原文網址 : https://www.cnblogs.com/ydkh/p/14688029.html

Python

1. 正規表示式概述　

　　正規表示式（簡稱為 regex）是一些由字元和特殊符號組成的字串，描述了模式的重複或者表述多個字元。

　　正規表示式能按照某種模式匹配一系列有相似特徵的字串。

　　換句話說，它們能夠匹配多個字串。

　　不同語言的正規表示式有差異，本文敘述是Python的正規表示式。

　　解釋程式碼大多摘自《Python程式設計快速上手讓繁瑣工作自動化》

2. 正規表示式書寫

　　正規表示式就是一個字串，與普通字串不同的是，正規表示式包含了0個或多個表示式符號以及特殊字元，詳見《Python核心程式設計》1.2節。

# 正規表示式書寫

'hing'
'\wing'
'123456'
'\d\d\d\d\d\d'
'regex.py'
'.*\.py'

3. 建立正規表示式物件

　　孤立的一個正規表示式並不能起到匹配字串的作用，要讓其能夠匹配目標字元，需要建立一個正規表示式物件。
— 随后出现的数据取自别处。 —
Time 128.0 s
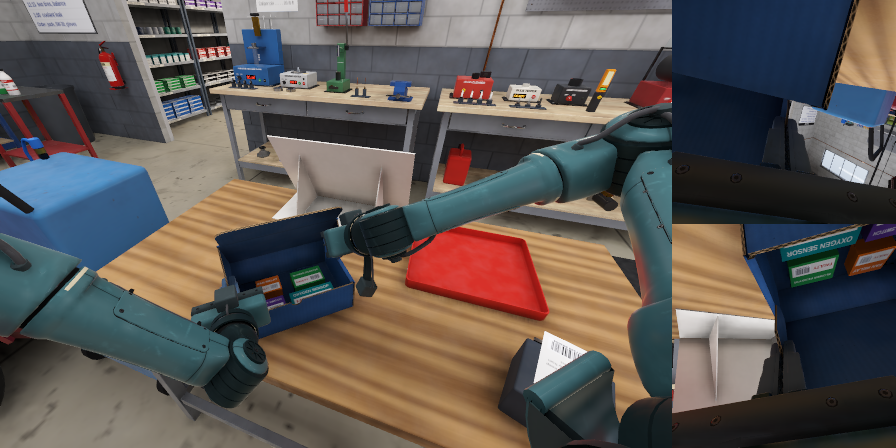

通常向compile()函式傳入一個原始字元形式的正規表示式，即 r'.....'

>>> # re模組的compile()函式將返回（建立）一個Regex模式物件
>>> import re
>>> phoneNumRegex = re.compile(r'\d\d\d-\d\d\d-\d\d\d\d')

4. 常用的正規表示式模式

4.1 括號分組

>>> Regex = re.compile(r'(\d\d\d)-(\d\d\d-\d\d\d\d)')
>>> mo = Regex.search('My number is 415-555-4242.')
>>> Regex = re.compile(r'(\d\d\d)-(\d\d\d-\d\d\d\d)') # 建立Regex物件
>>> mo = Regex.search('My number is 415-555-4242.')   # 返回Match物件
>>> mo.group()         # 呼叫Regex物件的group()方法將返回整個匹配文字
'415-555-4242'
>>> mo.group(1)
'415'
>>> mo.group(2)
'555-4242'
>>> mo.group(0)
'415-555-4242'
>>> mo.groups()
('415', '555-4242')
>>> a,b = mo.groups()   # groups()方法返回多個值得元組
>>> a
'415'
>>> b
'555-4242'
>>>

4.2 用管道匹配多個分組

>>> heroRegex = re.compile (r'Batman|Tina Fey')
>>> mo1 = heroRegex.search('Batman and Tina Fey.')
>>> mo1.group()
'Batman'
>>> mo2 = heroRegex.search('Tina Fey and Batman.')
>>> mo2.group()
'Tina Fey

4.3 用問號實現可選匹配

>>> batRegex = re.compile(r'Bat(wo)?man')   # 如果'wo'沒有用括號括起來，則可選的字元將是Batwo
>>> mo1 = batRegex.search('The Adventures of Batman')
>>> mo1.group()
'Batman'
>>> mo2 = batRegex.search('The Adventures of Batwoman')
>>> mo2.group()
'Batwoman'

4.4 用星號匹配零次或多次

>>> batRegex = re.compile(r'Bat(wo)*man') # 如果要匹配'*'號則用\*
>>> mo1 = batRegex.search('The Adventures of Batman')
>>> mo1.group()
'Batman'
>>> mo2 = batRegex.search('The Adventures of Batwoman')
>>> mo2.group()
'Batwoman'
>>> mo3 = batRegex.search('The Adventures of Batwowowowoman')
>>> mo3.group()
'Batwowowowoman

4.5 用加號匹配一次或多次

>>> batRegex = re.compile(r'Bat(wo)+man')  # 如果要匹配+號用\+
>>> mo1 = batRegex.search('The Adventures of Batwoman')
>>> mo1.group()
'Batwoman'
>>> mo2 = batRegex.search('The Adventures of Batwowowowoman')
>>> mo2.group()
'Batwowowowoman'
>>> mo3 = batRegex.search('The Adventures of Batman')
>>> mo3 == None
True

4.6 用花括號匹配特定次數

　　下面程式碼的 “?” 表示非貪心匹配。問號在正規表示式中可能有兩種含義：宣告非貪心匹配或表示可選的分組。這兩種含義是完全無關的。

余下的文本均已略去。